Perlu digarisbawahi, kata dia, untuk pasar tembakau linting memang kurang bagus saat dipasarkan ke kawasan perkotaan dengan pendapatan mayoritas warga di atas rata-rata. Segmentasi penikmat tembakau linting biasanya mayoritas dari kalangan masyarakat dengan ekonomi menengah ke bawah.

Setali tiga uang dengan Rizky, Nedi Sopian, 43 tahun, mengalami hal yang sama dimana ia keteteran memenuhi permintaan pasar untuk penjualan tembakau iris. Nedi merupakan pemilik salah satu brand tembakau iris Paperka.

Nedi mengaku omzet penjualannya meningkat sampai 300 persen saat pandemi. Nedi biasanya memproduksi tembakau iris per hari di kisaran 300 sampai 500 bungkus per hari. Namun, sejak pandemi produksinya meningkat sampai 3 kali lipat.

"Ya saya juga pas pandemi awal ketika Corona ini datang ya naik lah 200 sampai 300 persen," ungkapnya.

"Ya mungkin karena trend 'ngadu bako' (melinting tembakau) kini lebih populer dan harga lebih terjangkau bila dibanding rokok batangan," tambah Nedi.

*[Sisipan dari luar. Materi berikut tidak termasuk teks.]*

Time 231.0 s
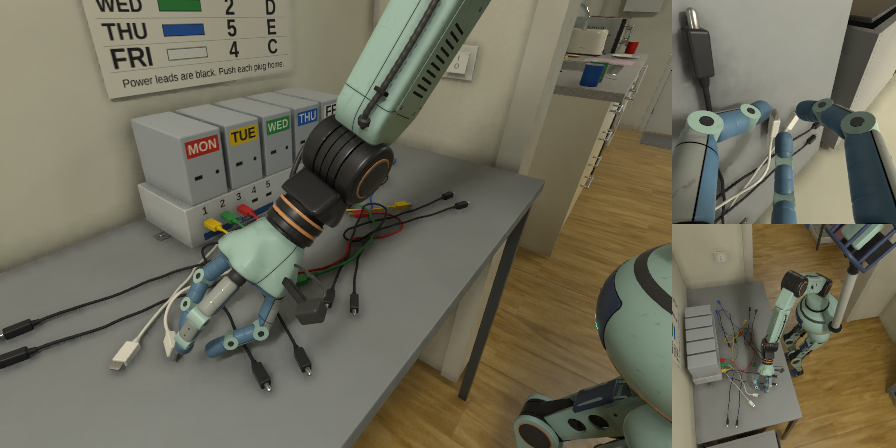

Ketua Asosiasi Petani Tembakau Indonesia (APTI) Jawa Barat, Suryana mengatakan pandemi ibarat berkah bagi pegiat tembakau. Dari mulai petani hingga sektor hilir tembakau mendapat keuntungan lebih saat diterjang pandemi.

Hal ini berbeda dengan sektor bisnis lain yang cenderung lesu disapu pandemi, stakeholder tembakau cenderung sebaliknya. Sektor tembakau justru lebih bergairah saat pageblug datang.

Bahkan, Suryana mengatakan tembakau asal Jawa Barat cepat ludes diburu konsumen. Efeknya, konsumen lain yang masih membutuhkan tembakau Jawa Barat tidak kebagian lantaran stok sudah habis.

"Di saat pandemi ini, bukan kami diuntungkan, tapi ada hikmah dari pandemi ini. Jadi tembakau Jawa Barat ini menjadi kekurangan sekali untuk 2020 sampai sekarang," tukasnya.

selain efek pandemi, kata dia, kenaikan cukai rokok menjadi penyebab pasar tembakau iris ramai. Pasalnya, saat cukai rokok naik hingga di angka 12 persen, hal itu tidak berlaku bagi cukai tembakau iris sigaret (TIS).

"Alhamdulillah 2 kali berturut-turut cukai tidak naik untuk TIS ini, sementara yang lain naik," ucapnya.